L'Exil, roman (38)



Le vent s’était levé d’un coup, soulevant les voiles blêmes de l’hiver. La mer, noire comme l’encre renversée d’un dieu distrait, roulait ses vagues lourdes contre les ruines. Ovide avançait lentement, sa torche tremblante dans la gorge de pierre d’un temple oublié. Il ne savait plus qui l’avait mené là. Un songe, un murmure, une promesse.

Un seuil. Une arche effondrée. Derrière, un escalier dérobé s’enfonçait dans la terre comme une phrase inachevée.

Il descendit.

Sous la pierre, un silence épais dormait, ponctué seulement par le grattement discret des ombres. Un vaste espace s’ouvrait devant lui, une bibliothèque impossible, creusée dans le ventre du monde. Des étagères y montaient haut, perdues dans une brume dorée. Aucun feu, et pourtant une lumière douce, diffuse, glissait sur les rouleaux de parchemins serrés comme des dormeurs.

Ovide avança.

Ses doigts frôlèrent un volume au hasard. Dès qu’il le toucha, il sentit une brûlure légère, une morsure de froid. Il déroula le manuscrit. Des mots apparurent, tracés d’une encre trop noire, comme fraîche. Il lut.

C’était son écriture.

Ses mots.

Un poème qu’il n’avait jamais écrit.

Et pourtant, il se reconnut dans chaque syllabe. Une élégie inédite, parfaite, qu’aucune main n’avait encore tracée. Son propre chant, mais volé au futur.

Un souffle derrière lui.

Il se retourna brusquement. Rien. Juste la bibliothèque qui semblait respirer, ses volumes oscillant doucement, comme s’ils l’observaient.

Il saisit un autre parchemin, le déroula.

Cette fois, il vit Rome. Mais pas celle qu’il avait quittée. Une Rome de cendres et de silence, où les statues pleuraient des larmes d’encre. Dans ce texte, il lisait sa propre fin. Une fièvre, une solitude croissante, une disparition si discrète que même son nom finirait par s’effacer des lèvres des hommes.

Il en prit un troisième.
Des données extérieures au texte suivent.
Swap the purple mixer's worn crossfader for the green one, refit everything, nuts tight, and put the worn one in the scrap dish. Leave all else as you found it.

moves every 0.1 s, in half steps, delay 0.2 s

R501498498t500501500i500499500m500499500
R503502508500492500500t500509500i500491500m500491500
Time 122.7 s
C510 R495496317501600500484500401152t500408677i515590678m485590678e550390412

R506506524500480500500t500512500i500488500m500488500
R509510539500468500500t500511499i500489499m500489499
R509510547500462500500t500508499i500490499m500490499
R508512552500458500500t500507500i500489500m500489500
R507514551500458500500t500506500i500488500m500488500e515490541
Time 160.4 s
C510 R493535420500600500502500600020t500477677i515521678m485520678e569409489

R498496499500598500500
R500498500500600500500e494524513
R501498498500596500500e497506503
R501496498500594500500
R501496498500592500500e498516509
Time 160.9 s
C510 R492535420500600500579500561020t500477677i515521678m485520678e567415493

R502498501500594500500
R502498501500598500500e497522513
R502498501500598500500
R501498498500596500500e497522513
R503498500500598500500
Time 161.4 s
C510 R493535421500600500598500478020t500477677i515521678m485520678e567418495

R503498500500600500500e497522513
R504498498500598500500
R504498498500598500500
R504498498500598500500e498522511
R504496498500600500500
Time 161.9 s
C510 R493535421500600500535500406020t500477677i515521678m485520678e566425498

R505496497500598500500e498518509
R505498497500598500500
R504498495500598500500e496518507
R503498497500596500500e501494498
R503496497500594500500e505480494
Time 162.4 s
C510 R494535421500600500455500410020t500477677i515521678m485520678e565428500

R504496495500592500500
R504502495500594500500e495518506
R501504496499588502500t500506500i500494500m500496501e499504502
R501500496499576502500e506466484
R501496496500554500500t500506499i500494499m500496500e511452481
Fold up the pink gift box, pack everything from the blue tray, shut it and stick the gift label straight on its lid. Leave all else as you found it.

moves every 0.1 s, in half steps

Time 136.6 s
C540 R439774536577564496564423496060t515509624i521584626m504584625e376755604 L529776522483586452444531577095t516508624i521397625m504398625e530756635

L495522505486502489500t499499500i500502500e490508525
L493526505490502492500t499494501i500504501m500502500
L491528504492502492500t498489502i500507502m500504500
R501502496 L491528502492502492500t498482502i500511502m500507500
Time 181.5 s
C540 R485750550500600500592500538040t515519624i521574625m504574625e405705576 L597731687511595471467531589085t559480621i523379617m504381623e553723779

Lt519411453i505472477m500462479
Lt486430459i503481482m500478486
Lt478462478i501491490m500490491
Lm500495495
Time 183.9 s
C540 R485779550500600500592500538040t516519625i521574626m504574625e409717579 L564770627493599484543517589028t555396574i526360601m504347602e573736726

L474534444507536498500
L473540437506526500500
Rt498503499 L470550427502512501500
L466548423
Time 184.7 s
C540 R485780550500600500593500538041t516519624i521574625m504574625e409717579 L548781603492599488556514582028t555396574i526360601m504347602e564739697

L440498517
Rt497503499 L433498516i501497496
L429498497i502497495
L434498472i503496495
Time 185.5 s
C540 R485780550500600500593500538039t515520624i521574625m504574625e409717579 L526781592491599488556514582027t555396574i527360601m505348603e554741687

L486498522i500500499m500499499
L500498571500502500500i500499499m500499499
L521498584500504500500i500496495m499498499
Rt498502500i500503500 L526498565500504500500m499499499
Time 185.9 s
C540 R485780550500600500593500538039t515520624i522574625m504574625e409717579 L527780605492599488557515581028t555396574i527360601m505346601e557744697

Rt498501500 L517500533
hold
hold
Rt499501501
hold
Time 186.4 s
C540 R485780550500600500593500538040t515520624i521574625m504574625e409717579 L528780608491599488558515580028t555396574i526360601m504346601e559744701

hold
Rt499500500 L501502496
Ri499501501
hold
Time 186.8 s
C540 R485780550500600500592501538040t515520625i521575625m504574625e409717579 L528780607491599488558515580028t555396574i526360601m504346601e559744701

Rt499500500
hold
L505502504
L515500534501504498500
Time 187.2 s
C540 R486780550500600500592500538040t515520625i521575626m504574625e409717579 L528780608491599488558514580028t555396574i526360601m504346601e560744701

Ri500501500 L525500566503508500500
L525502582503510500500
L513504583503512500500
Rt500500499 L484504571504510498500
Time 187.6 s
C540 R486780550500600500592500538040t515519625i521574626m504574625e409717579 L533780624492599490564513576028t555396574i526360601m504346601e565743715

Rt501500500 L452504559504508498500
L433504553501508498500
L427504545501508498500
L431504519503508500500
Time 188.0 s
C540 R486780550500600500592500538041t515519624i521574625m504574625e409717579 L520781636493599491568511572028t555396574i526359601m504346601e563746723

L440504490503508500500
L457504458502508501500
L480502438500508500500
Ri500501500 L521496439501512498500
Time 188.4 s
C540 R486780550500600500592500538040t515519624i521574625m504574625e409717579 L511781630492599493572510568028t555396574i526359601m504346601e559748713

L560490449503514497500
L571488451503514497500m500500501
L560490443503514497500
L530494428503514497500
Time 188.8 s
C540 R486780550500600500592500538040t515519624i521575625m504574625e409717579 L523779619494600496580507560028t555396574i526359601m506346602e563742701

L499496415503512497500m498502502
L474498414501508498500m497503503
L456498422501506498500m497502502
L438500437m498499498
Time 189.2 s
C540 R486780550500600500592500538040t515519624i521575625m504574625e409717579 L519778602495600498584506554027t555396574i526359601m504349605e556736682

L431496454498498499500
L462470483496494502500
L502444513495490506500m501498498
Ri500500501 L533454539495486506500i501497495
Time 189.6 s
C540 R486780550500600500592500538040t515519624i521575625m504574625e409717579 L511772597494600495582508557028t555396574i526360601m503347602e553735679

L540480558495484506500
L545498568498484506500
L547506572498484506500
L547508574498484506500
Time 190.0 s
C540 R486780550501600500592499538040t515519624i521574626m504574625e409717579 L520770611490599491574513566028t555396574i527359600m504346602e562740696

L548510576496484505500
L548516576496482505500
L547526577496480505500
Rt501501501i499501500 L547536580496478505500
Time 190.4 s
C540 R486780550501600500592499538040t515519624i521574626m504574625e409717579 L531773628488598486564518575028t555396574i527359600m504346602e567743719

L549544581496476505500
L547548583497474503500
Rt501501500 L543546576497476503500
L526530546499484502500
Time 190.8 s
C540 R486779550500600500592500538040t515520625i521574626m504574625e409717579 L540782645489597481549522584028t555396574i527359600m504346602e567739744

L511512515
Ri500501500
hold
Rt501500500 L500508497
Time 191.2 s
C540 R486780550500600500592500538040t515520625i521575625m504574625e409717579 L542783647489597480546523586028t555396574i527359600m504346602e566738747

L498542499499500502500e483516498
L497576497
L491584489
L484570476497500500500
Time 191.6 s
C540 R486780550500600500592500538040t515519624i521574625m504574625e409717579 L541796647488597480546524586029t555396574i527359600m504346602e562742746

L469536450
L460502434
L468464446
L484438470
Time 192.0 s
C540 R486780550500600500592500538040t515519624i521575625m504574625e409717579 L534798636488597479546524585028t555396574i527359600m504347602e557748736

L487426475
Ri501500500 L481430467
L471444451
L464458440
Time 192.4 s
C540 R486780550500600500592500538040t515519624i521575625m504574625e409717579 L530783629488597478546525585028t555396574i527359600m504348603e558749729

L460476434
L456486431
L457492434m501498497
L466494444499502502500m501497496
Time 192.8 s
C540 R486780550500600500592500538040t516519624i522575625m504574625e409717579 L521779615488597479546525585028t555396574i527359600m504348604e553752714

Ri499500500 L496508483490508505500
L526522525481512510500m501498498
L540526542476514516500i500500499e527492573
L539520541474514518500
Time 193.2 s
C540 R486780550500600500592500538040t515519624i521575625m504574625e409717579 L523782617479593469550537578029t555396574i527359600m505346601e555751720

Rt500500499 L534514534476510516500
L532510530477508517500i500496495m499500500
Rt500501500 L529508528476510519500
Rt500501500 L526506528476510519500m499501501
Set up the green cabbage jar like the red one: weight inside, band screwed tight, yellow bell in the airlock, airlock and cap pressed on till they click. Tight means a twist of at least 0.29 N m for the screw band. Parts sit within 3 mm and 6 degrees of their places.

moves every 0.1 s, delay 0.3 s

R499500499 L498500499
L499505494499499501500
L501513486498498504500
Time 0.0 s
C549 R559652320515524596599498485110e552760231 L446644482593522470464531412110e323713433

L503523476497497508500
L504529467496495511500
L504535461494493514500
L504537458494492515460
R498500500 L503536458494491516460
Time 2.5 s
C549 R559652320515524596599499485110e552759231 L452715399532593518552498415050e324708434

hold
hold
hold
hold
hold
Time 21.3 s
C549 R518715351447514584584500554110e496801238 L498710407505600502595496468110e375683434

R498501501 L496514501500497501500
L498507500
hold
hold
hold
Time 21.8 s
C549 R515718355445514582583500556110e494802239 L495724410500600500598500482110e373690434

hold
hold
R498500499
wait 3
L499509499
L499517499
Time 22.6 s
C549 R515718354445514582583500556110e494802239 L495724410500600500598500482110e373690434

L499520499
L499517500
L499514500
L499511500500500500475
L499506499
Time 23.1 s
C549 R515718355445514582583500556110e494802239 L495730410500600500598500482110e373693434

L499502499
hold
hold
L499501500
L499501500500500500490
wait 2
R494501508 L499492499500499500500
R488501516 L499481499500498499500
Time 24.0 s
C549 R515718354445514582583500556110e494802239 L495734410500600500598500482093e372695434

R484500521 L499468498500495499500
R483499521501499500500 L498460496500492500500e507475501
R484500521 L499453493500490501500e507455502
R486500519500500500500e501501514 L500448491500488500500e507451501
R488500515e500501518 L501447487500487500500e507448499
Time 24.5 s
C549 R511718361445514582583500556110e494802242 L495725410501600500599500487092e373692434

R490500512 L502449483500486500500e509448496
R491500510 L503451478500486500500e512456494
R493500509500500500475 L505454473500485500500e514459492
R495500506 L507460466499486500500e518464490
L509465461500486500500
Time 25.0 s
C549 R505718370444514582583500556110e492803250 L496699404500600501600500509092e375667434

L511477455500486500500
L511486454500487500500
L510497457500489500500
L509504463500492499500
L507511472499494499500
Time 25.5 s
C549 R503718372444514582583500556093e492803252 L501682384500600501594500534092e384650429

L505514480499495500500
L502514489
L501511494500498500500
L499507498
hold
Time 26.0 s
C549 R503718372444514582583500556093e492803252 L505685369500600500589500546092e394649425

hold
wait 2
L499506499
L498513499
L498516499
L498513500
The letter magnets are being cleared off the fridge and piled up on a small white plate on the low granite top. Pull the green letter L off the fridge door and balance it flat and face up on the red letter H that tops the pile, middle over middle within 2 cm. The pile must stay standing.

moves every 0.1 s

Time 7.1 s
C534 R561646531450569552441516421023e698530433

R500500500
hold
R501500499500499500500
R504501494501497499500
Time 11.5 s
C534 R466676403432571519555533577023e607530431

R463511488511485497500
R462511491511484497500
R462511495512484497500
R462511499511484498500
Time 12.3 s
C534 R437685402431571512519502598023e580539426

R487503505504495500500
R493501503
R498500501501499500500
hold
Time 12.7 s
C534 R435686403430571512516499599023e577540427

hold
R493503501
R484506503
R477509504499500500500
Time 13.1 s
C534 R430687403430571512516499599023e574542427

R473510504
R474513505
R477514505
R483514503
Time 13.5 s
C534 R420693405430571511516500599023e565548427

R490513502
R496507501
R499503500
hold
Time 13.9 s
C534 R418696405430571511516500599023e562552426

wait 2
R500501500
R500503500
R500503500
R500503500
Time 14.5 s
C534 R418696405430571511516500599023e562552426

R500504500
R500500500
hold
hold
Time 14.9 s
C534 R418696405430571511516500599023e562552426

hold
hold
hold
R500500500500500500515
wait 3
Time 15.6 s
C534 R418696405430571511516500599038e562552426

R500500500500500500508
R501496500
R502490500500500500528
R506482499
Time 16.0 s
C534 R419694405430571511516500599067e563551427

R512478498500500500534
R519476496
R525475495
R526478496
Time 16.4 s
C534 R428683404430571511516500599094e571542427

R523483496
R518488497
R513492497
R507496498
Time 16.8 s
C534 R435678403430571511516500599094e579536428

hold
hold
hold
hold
Sa main tremblait.

Et ce qu’il lut le foudroya.

Le texte changeait sous ses yeux. Chaque lettre ondulait, se recomposait, comme une eau troublée par un souffle invisible. Son avenir n’était pas fixé. Chaque lecture le réécrivait.

Il voulut s’enfuir.

Mais les parchemins commencèrent à bruisser doucement. Une voix s’éleva, un chœur sans timbre, mille bouches murmurant à l’unisson :

— « Lis encore, Ovide. Lis, et deviens ce que nous écrivons. »

Il lâcha le rouleau, recula.

Un dernier regard vers cette bibliothèque hantée.

Puis il courut, sans se retourner, sans souffler, sentant derrière lui le bruissement des pages qui tentaient encore de l’appeler.

Quand il revint à la surface, la mer avait changé. Elle semblait plus lourde, plus grise. Comme si, en lisant son propre destin, il l’avait chargée d’un poids inconnu.

Et il comprit : il ne devait plus jamais écrire.

Car chaque mot qu’il poserait désormais sur le parchemin ne serait peut-être pas le sien… mais celui qu’une ombre, là-bas, dans les profondeurs, lui soufflerait en silence.